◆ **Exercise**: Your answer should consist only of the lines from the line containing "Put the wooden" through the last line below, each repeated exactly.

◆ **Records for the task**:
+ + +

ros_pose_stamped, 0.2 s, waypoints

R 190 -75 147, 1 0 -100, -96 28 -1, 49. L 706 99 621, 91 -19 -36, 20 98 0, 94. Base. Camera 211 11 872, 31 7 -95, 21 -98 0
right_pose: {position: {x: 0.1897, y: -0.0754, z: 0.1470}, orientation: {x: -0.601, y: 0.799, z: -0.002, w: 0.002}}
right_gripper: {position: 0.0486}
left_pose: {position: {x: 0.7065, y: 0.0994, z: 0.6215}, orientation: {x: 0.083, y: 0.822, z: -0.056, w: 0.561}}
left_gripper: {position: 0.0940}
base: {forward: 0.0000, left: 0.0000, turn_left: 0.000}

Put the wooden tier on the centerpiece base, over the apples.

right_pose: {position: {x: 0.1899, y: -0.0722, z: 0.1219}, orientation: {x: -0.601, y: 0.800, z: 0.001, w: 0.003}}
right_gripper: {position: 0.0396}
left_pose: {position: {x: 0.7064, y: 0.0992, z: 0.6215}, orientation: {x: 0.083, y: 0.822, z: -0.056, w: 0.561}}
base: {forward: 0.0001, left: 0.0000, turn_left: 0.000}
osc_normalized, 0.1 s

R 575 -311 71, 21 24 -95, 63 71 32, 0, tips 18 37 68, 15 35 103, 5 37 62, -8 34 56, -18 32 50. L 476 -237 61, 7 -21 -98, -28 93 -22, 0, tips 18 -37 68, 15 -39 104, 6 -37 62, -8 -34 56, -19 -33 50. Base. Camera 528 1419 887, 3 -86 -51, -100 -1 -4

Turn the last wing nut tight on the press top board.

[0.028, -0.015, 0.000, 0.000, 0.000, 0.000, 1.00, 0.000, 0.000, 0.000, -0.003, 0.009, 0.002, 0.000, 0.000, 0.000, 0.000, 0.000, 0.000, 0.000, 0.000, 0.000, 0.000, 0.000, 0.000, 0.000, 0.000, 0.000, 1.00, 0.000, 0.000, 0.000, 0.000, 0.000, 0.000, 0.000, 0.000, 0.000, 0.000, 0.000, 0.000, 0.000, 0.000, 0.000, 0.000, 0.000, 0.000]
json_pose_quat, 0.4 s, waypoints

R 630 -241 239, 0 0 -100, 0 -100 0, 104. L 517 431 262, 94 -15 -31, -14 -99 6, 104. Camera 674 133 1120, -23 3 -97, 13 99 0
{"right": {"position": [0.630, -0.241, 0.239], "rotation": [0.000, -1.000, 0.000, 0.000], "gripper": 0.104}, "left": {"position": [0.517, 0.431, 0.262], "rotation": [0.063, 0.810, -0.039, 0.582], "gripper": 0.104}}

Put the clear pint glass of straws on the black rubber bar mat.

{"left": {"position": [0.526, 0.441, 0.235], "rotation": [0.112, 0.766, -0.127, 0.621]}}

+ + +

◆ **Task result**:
Put the wooden tier on the centerpiece base, over the apples.

right_pose: {position: {x: 0.1899, y: -0.0722, z: 0.1219}, orientation: {x: -0.601, y: 0.800, z: 0.001, w: 0.003}}
right_gripper: {position: 0.0396}
left_pose: {position: {x: 0.7064, y: 0.0992, z: 0.6215}, orientation: {x: 0.083, y: 0.822, z: -0.056, w: 0.561}}
base: {forward: 0.0001, left: 0.0000, turn_left: 0.000}
osc_normalized, 0.1 s

R 575 -311 71, 21 24 -95, 63 71 32, 0, tips 18 37 68, 15 35 103, 5 37 62, -8 34 56, -18 32 50. L 476 -237 61, 7 -21 -98, -28 93 -22, 0, tips 18 -37 68, 15 -39 104, 6 -37 62, -8 -34 56, -19 -33 50. Base. Camera 528 1419 887, 3 -86 -51, -100 -1 -4

Turn the last wing nut tight on the press top board.

[0.028, -0.015, 0.000, 0.000, 0.000, 0.000, 1.00, 0.000, 0.000, 0.000, -0.003, 0.009, 0.002, 0.000, 0.000, 0.000, 0.000, 0.000, 0.000, 0.000, 0.000, 0.000, 0.000, 0.000, 0.000, 0.000, 0.000, 0.000, 1.00, 0.000, 0.000, 0.000, 0.000, 0.000, 0.000, 0.000, 0.000, 0.000, 0.000, 0.000, 0.000, 0.000, 0.000, 0.000, 0.000, 0.000, 0.000]
json_pose_quat, 0.4 s, waypoints

R 630 -241 239, 0 0 -100, 0 -100 0, 104. L 517 431 262, 94 -15 -31, -14 -99 6, 104. Camera 674 133 1120, -23 3 -97, 13 99 0
{"right": {"position": [0.630, -0.241, 0.239], "rotation": [0.000, -1.000, 0.000, 0.000], "gripper": 0.104}, "left": {"position": [0.517, 0.431, 0.262], "rotation": [0.063, 0.810, -0.039, 0.582], "gripper": 0.104}}

Put the clear pint glass of straws on the black rubber bar mat.

{"left": {"position": [0.526, 0.441, 0.235], "rotation": [0.112, 0.766, -0.127, 0.621]}}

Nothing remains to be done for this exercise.